Это именно тот тип политики, умной в общеисторическом смысле и провальной в конкретных обстоятельствах, которую вел в решающие недели и князь Дмитрий Михайлович.
Остерман и Прокопович, строители мертвой машины, в действии были гораздо ближе к принципам живой жизни, чем Голицын, взыскующий органичной государственности.
Свирепый утопист Ленин по пути к достижению безумной цели умел сливаться с иррациональной стихией народных устремлений, то есть был тактическим реалистом.
Милюков, тонко учитывая обстоятельства, демонстрируя готовность к самым крутым маневрам, действовал над стихией. "Считая себя реальным политиком, он во всех своих политических зигзагах исходил из соображений о том, в чем в данный момент нуждалась Россия.

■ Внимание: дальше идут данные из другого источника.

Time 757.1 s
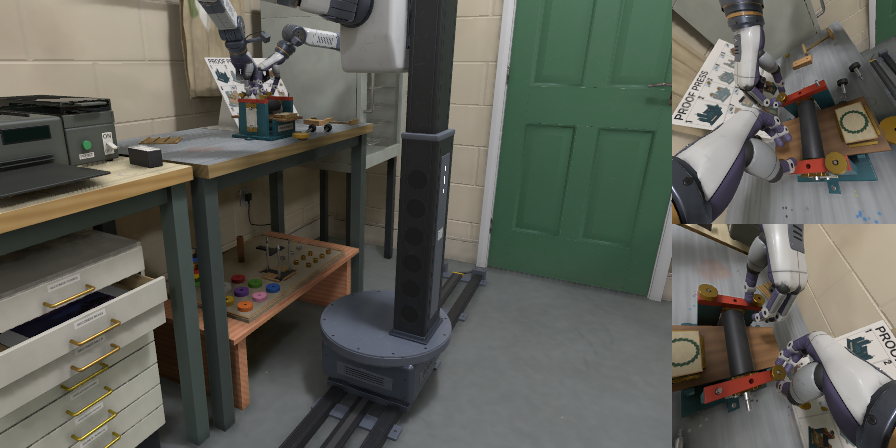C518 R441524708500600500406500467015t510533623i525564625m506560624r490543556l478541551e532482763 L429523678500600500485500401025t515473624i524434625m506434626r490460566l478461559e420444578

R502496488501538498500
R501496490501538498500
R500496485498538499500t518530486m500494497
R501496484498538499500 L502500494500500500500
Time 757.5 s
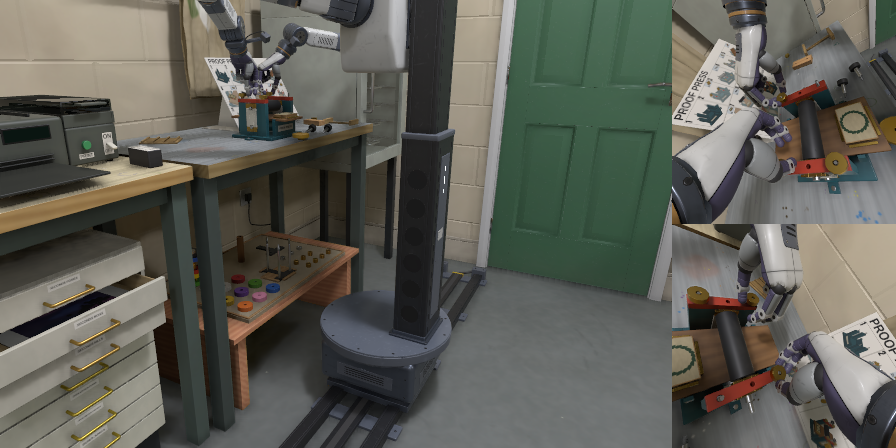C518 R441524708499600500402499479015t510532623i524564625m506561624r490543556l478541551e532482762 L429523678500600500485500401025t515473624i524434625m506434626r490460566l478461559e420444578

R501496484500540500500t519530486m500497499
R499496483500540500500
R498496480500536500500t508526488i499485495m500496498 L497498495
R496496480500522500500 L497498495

И соображения эти были вполне логичны. Но политика — не шахматная доска, на которой бездушные деревянные фигурки двигаются исключительно по воле игроков. И строго обдуманные шахматные ходы Милюкова сплошь да рядом оказывались неудачными вследствие сопротивления одушевленных фигурок… Понятно, что этот крупнейший человек и дальновидный политик в течение своей полувековой политической деятельности систематически терпел неудачи. Русская жизнь с ее кипучими страстями постоянно выбивалась из рамок его политических расчетов…"
Государственные проекты и политические комбинации Голицына и Милюкова существовали в пределах здравой политической логики.

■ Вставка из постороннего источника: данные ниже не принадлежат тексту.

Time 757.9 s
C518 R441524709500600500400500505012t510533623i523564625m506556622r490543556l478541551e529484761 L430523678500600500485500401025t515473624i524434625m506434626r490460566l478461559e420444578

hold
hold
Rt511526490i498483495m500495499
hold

Демиургические замыслы Ленина своим размахом опрокидывали все разумные ограничения, но в этом богоборческом размахе содержалась своя религиозность, мощно воздействовавшая на людей. "В июне 1917-го года, — заканчивает Степун свой рассказ, — мало кому было ясно, насколько легче революции входят в логику своего безумия, чем в разум своей истины".
Россия пожинала плоды столетий ложной государственной разумности, государственной дисциплинированной религиозности, тупо подавляемого инстинкта свободы, дошедшего до состояния смертельно напряженной пружины, и вулканический выброс высвобожденной энергии сокрушил остатки и без того распадающейся духовной структуры народа.

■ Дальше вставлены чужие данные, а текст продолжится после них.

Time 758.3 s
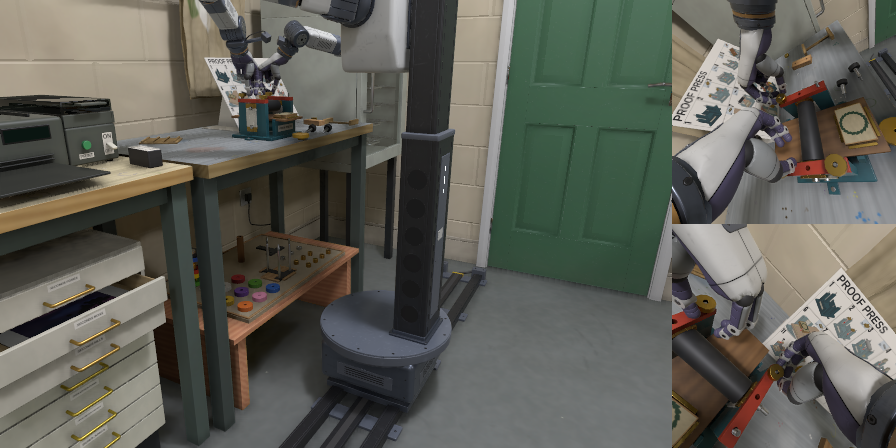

Здесь требовалась новая религиозность.
Говоря о нелепости рассуждений Ленина, Степун тем не менее заметил: "Ленину с большим ораторским подъемом и искренним нравственным негодованием возражал сам Керенский. С легкостью разбив детски-примитивные положения Ленина, он все же не уничтожил громадного впечатления от речи своего противника, смысл которой заключался не в программе построения новой жизни, а в пафосе разрушения старой".
Они боролись при помощи классической логики с тем, что существовало по совершенно иной логике.
Тыркова писала:
Сам насквозь рассудочный, Милюков обращался к рассудку слушателей. Волновать сердца… было не в его стиле. Его дело было ясно излагать сложные вопросы политики… Обычно он давал синтез того, что накопила русская и чужеземная либеральная доктрина. В ней не было связи с глубинами своеобразной русской народной жизни. Может быть, потому, что Милюков был совершенно лишен религиозного чувства, как есть люди, лишенные чувства музыкального.
Философ Федор Степун объяснял глухоту кадетов их западничеством. Но Ленин был не меньший, а то и больший западник, чем историк Милюков с его вкусом к плоти русской истории. Причины, по которым на короткий, но решающий момент основная масса активных русских людей предпочла Ленина Милюкову, лежали глубже. Отчасти этот трагический парадокс объяснял Бердяев:
Русская революция сразу же обнаружила страшный раскол между верхним культурным слоем и народными массами. Культура этого верхнего слоя была чужда народу. Народ перешел от наивной православной веры, в которой не вполне еще были преодолены языческие суеверия, к наивной материалистической и коммунистической вере. В революции произошел срыв русской культуры, перерыв культурной традиции, которого не произошло, например, во французской революции. Произошло низвержение культурного слоя.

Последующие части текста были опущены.